The scene was as solemnly impressive as the words; two open graves rudely hewn from the hard-frozen earth—accomplished by infinite labor after burning fires over the spots for hours—one of them empty while the other revealed a shapeless, undefinable bundle in its cold depths. Beside this one stood three dark muffled figures, sharply outlined against the perpendicular face of rocks. The central figure, the speaker, one of the most touching sights on God’s fair earth—was a girl bowed by a great, an overwhelming sorrow, a girl in whose eyes dwelt a look of unutterable despair. This was Kasba; not the young, lovingly-impulsive girl of yesterday, but a girl-woman, a woman of steady and implacable purpose, with feelings so lacerated in the last twenty-four hours that she had grown numb with pain. Horror upon horror had fallen upon her until further grief could no longer be felt.
On her left was the unmistakable figure of Sahanderry. He stood rigidly erect with eyes fixed sorrowfully on the shadowy object at the bottom of the grave.

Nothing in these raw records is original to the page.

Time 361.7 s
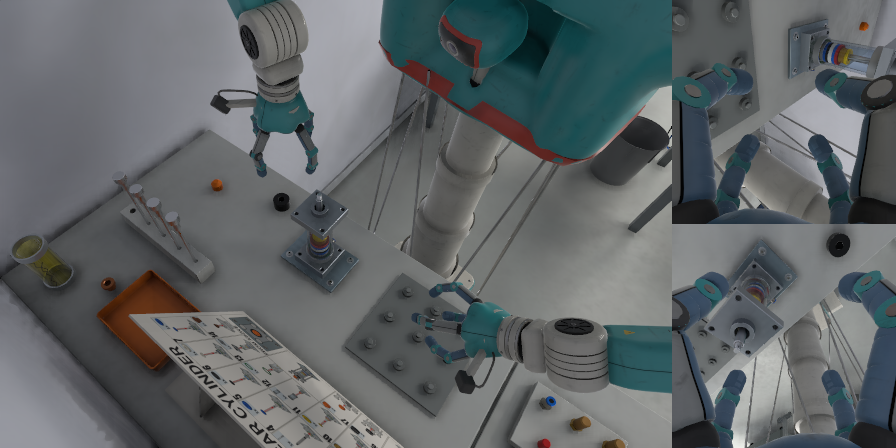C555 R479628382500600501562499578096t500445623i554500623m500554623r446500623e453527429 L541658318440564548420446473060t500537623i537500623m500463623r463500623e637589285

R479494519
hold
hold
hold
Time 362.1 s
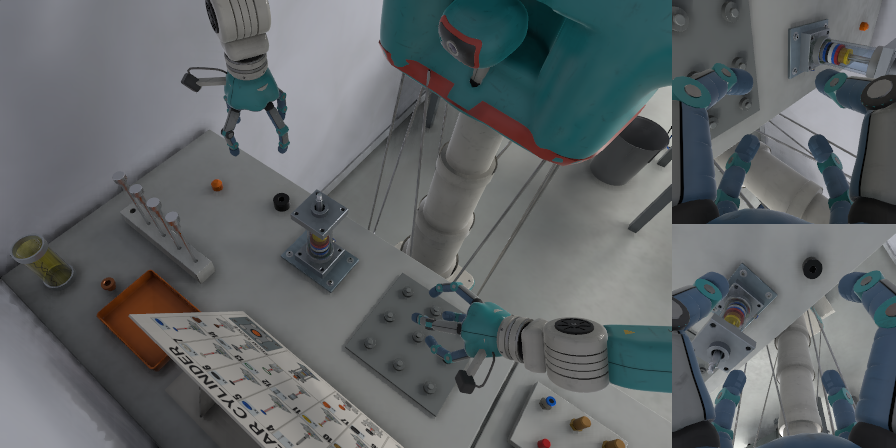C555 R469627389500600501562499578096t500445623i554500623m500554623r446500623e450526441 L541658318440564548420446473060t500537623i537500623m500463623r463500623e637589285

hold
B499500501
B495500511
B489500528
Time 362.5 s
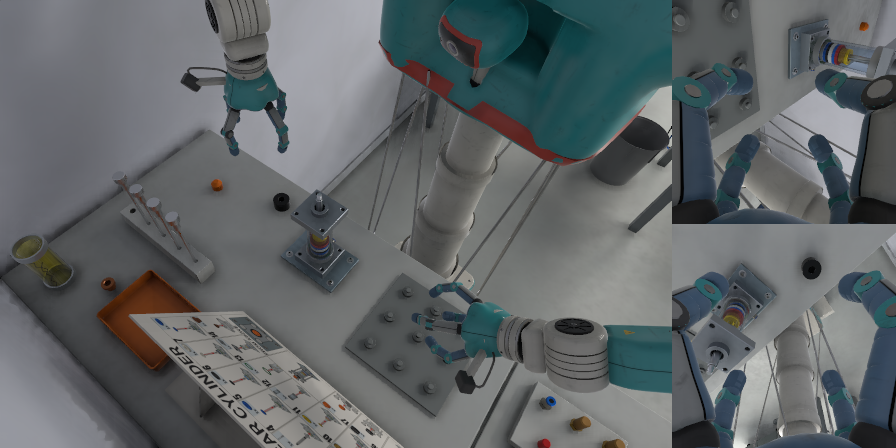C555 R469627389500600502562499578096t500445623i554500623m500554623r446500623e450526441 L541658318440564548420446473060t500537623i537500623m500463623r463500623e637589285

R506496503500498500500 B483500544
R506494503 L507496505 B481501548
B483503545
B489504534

Tears streamed unchecked down his cheeks and violent sobs convulsed his frame. Venturing to raise his eyes at the girl’s concluding words, he threw her a hasty glance; her unnatural composure puzzled him. With a pathetically resigned air she closed the book from which she had been reading, and slowly advancing to the edge of the grave, stood silently gazing into it. The despairing agony in her face was pitiable, for the grave held all that was mortal of her beloved father.

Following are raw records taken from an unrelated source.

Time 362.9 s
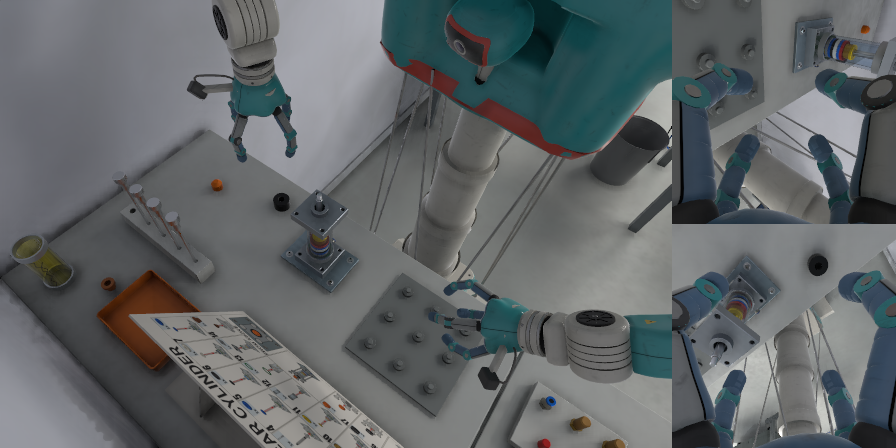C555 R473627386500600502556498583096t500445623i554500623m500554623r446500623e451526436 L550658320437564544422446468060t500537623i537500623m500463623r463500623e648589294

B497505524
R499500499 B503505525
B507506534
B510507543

Inconceivably strange it is that Delgezie, being on the outside of the house, should have been killed, while Sahanderry, who lay close to the seat of the explosion, had escaped with his life, in fact was almost uninjured except for being badly scorched and thoroughly shaken. It would be hard to explain this, or any part of the seemingly miraculous events that followed this disaster. Even the sanest reasoning would fail to convince. The natural inference was that the gunpowder-keg had not sufficient resistance to cause the devastating combustion the incident would lead one to expect and that Delgezie had been killed by some flying object hurtled through the air by the force of the explosion—but this was supposition.
Beside the girl, and completely overcome with grief, was the boy David. He was sobbing audibly.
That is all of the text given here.